Simply repaying corrupt earnings is an exercise in marketing, concealing those responsible from justice

The Black Business Council is accusing those who continue to do business with the consultancy group of indirectly funding state capture Picture: REUTERS
The Black Business Council is accusing those who continue to do business with the consultancy group of indirectly funding state capture Picture: REUTERS

Global consultancy McKinsey & Co essentially announced a financial mea culpa this week, agreeing to repay about R650m it received for work done for Transnet and SAA during the state capture years.

It was one of many private sector companies that benefited from dodgy contracts after working with Gupta-linked firms during the Jacob Zuma administration, which resulted in some of the country’s key state-owned enterprises being decimated through looting.

The announcement by McKinsey came less than 24 hours before it was to appear before the Zondo commission. The firm’s senior partners, Jean-Christophe Mieszala, David Robert Fine and Alexander Weiss, were going to give evidence on money flows in relation to McKinsey.

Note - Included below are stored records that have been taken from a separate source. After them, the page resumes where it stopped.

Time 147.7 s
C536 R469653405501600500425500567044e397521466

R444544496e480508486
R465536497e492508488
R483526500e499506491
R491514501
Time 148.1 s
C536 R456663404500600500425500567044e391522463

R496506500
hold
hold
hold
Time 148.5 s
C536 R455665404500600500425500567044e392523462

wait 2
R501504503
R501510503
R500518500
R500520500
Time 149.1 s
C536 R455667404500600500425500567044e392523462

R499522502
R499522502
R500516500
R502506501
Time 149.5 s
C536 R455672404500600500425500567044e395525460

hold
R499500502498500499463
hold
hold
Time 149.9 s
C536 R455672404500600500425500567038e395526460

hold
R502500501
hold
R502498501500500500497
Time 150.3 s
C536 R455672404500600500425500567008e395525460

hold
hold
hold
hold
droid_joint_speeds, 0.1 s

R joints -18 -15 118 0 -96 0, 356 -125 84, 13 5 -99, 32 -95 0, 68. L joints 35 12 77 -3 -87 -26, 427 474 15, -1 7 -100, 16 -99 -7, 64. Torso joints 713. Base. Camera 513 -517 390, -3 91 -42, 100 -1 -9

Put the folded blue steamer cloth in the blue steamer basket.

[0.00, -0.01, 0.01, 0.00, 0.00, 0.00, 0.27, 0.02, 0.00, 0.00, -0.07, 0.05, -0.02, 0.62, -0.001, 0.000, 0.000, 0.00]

McKinsey said it had voluntarily agreed to repay the money — as if we must applaud it for this — after the commission shared evidence that its work for SAA and Transnet was marred by irregularities regarding Regiments’ role in several projects between 2012 and 2016.

Deputy chief justice Raymond Zondo welcomed the announcement and called on other companies that have been fingered in the state capture project to follow its lead and “make clear that they will not retain the proceeds of contracts that are tainted by corruption, even if that corruption was the product of processes in which they were not involved”.

This is not the first time McKinsey has reached an agreement and paid back money. In 2018 it agreed to pay back more than R900m to Eskom in relation to a contract it was awarded and in which it worked alongside Trillian Capital Partners, another Gupta-linked company.

But the firm is also not the first of these private sector companies to announce that they would return money they received through malfeasance. Bain & Co, which played a part in severely weakening the SA Revenue Service (Sars), paid R217m back to the tax collection agency for its botched restructuring of Sars. Auditing firm KPMG SA has also said it will contribute to reparations for current and former Sars employees who were purged by former commissioner Tom Moyane on the strength of the infamous “rogue unit” report authored by the company.

SA is trying to recover more money looted from the state from other controversial companies through civil claims. That some have agreed to do so is all well and good, but the question that arises is whether the offer of financial reimbursement, which is being touted as a generous, voluntary act, is really enough compensation for the damage caused to SA.

Economist Iraj Abedian made a good point on Twitter. Responding to McKinsey’s offer of repayment, he asked the firm to “stop playing games with us”. He called on McKinsey to publish the list of looting contracts and names of those involved and then openly calculate the total sum stolen, interest payable and reparation due.

Abedian rightly points out that it should not be up to these companies to decide what they should pay back. “SA team must decide amount payable. You cannot be the looter & the assessor — surely!,” he tweeted.

In the McKinsey matter, Transnet has already contradicted the company, saying there is no agreement with the firm and it has worked out that the company owes it more than R1.2bn and wants it paid back in full.

There needs to be full accountability and not what could be perceived as a PR stunt to try to clean up tainted companies’ images. These firms cannot get away with literally throwing money at the problem but never coming clean about how we landed up in this situation in the first place, and their precise role.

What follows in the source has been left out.